A Instrução Normativa 65 e o conto do vigário que promete felicidade plena no teletrabalho
Por Adelmaria Ione*
Estas breves linhas objetivam refletir sobre os discursos falaciosos, amplamente utilizados pelo Governo Federal e pelo amplo setor da mídia impressa e eletrônica nacional, a respeito do teletrabalho enquanto modalidade que propiciaria mais qualidade de vida aos servidores públicos vinculados aos órgãos da administração pública direta e indireta do governo federal, inclusive das universidades e institutos federais em todo o país a partir da implementação da Instrução Normativa 65.
Para se falar sobre a febre da suposta “nova” modalidade de trabalho vigente no serviço público, faz-se necessário estabelecer uma diferença fundamental entre “trabalho remoto” e “teletrabalho” previsto pela IN 65. Enquanto o “trabalho remoto” foi imposto pelo Governo Federal aos seus servidores em razão da pandemia do novo coronavírus que impossibilitou o trabalho presencial nas repartições públicas, ocasião na qual todos os direitos dos servidores foram mantidos legalmente, o “teletrabalho”, previsto pela IN 65 se fortalece no vácuo deixado pelo trabalho remoto e se caracteriza por ser uma adesão voluntária do trabalhador e/ou trabalhadora do setor público, alterando, inclusive, os seus direitos e garantias trabalhistas, pois, agora, o serviço público está autorizado a implementar a lógica de produtividade do sistema neoliberal.
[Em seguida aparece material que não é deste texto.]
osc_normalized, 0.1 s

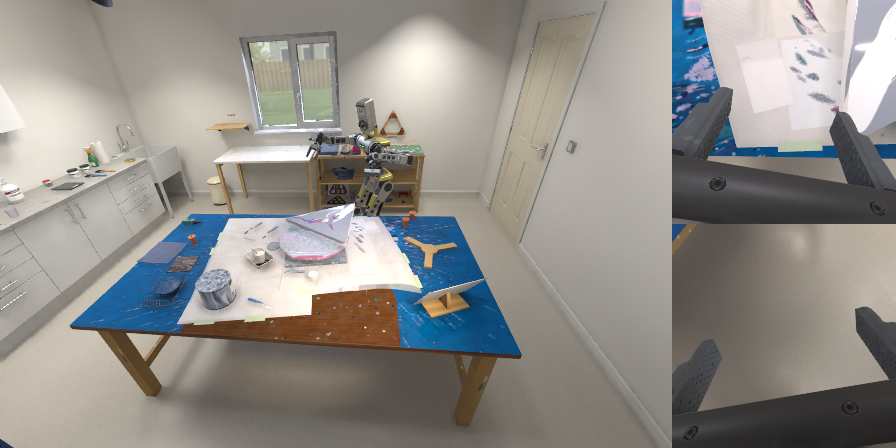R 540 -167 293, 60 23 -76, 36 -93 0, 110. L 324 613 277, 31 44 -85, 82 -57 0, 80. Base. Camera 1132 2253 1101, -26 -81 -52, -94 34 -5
Utilizando-se de um conto do vigário que promete felicidade plena com o discurso de proporcionar qualidade de vida ao servidor público, o Governo federal, por meio do Ministério da Economia, publicou em 30 de Julho de 2020, a Instrução Normativa 65 que trata do programa de gestão do poder público federal que prevê a implementação do teletrabalho. Como todo o conto do vigário, a IN 65 é, na verdade, um grande golpe de estelionato que busca atrair, por meio da adesão voluntária, uma parcela de servidores menos politizados quanto às mudanças nas relações de trabalho e os prejuízos financeiros a médios e longos prazos.
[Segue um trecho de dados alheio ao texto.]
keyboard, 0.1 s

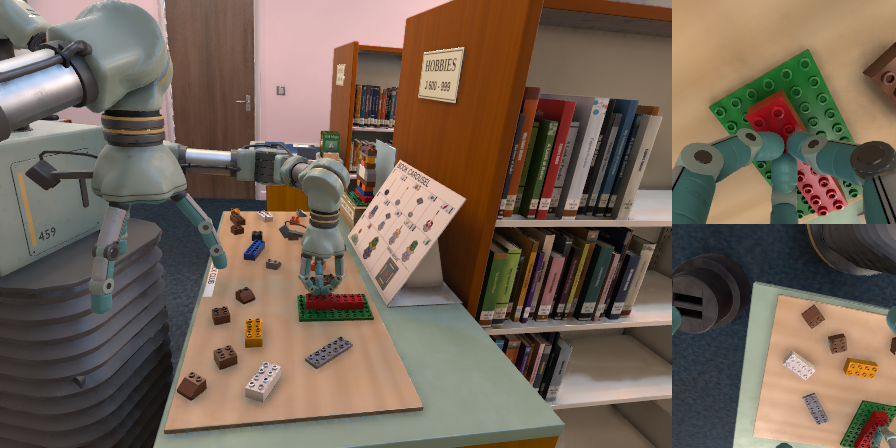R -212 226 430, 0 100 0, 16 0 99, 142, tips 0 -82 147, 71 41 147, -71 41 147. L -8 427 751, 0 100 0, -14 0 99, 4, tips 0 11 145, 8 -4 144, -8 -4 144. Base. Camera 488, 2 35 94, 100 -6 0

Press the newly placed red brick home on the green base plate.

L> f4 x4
O estelionatário atrai as suas vitimas usando discursos que oferece facilidades, vantagens e favorecimentos. O golpe é dado com a promessa da felicidade plena e liberdade absoluta. A oferta inclui, ainda, a solução de todos seus problemas com o fim do trabalho presencial, uma vez que o servidor ou a servidora não terão mais controle de freqüência; não precisarão se deslocar, ficando horas e mais horas no trânsito. Outra “vantagem” do teletrabalho é a de que você terá mais tempo para a família, pois a narrativa é a de que você desenvolverá um trabalho sem dor e sem sofrimento, chegando, até mesmo, a desvirtuar um dos sentidos do termo trabalho como “tripalium”, que diz respeito a “instrumento de tortura”. O discurso do teletrabalho, como vocês já devem ter percebido, é sedutor e pode iludir e levar o servidor ou a servidora a fazerem às suas adesões voluntárias a um sistema que pretende precarizar as suas próprias vidas.
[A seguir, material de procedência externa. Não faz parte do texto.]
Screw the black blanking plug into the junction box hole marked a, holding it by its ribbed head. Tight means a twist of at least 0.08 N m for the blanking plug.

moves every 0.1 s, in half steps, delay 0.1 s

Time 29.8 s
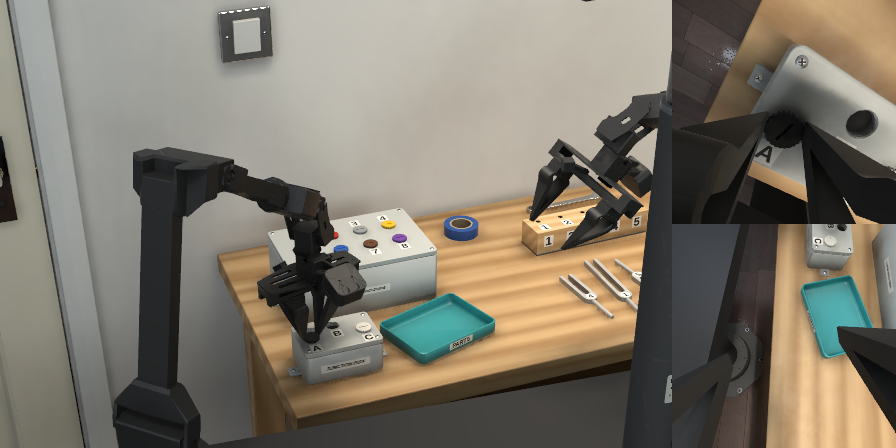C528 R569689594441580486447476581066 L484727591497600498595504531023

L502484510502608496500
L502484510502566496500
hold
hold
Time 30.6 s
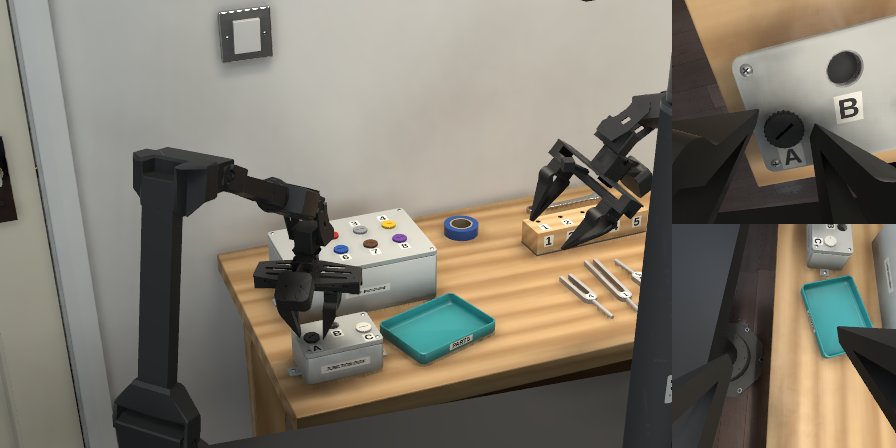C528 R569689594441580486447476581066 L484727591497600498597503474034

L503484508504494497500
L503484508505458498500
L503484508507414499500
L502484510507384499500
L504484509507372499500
Assim, o servidor ou a servidora que aderirem ao teletrabalho imposto pela IN 65 logo perceberão o quanto foram enganados pelo conto do vigário. A promessa de qualidade de vida se transformará em um fardo muito pesado. A vida se transformará em metas e resultados a serem alcançado, cujo controle passará a ser realizado por plataformas eletrônicas de trabalho que passarão a mensurar a vida do trabalhador onde quer que ele esteja. Logo, o trabalhador ou a trabalhadora pública será enredado em uma malha de poder marcada pelo produtivismo, individualismo e por práticas antidemocráticas e anticooperativas que ocasiona o adoecimento físico, emocional e psicológico.
Além de mais produtividade típica do homo economicus contemporâneo, cuja única finalidade é superar a si mesmo em termos de métricas a serem alcançadas, o teletrabalho imposto pela IN 65 transfere ao servidor e/ou servidora os custos da prestação do serviço, ou seja, o trabalhador ou trabalhadora pública que aderi ao conto do vigário terá que arcar com todas as despesas operacionais de suas atividades, a exemplo dos aumentos do consumo da energia elétrica, internet, telefone, água, utilização de material de expediente, aquisição e manutenção de equipamentos eletrônicos e aquisição de mobiliário apropriado. Enfim, se muitos ainda acreditavam que teriam vantagens financeiras trabalhando em suas casas porque não gastariam economizariam tempo e dinheiro ao deixarem de se deslocar até a repartição pública, eles estão se esquecendo de incluir nesta conta todas as despesas advindas do teletrabalho que, como vimos, não são poucas.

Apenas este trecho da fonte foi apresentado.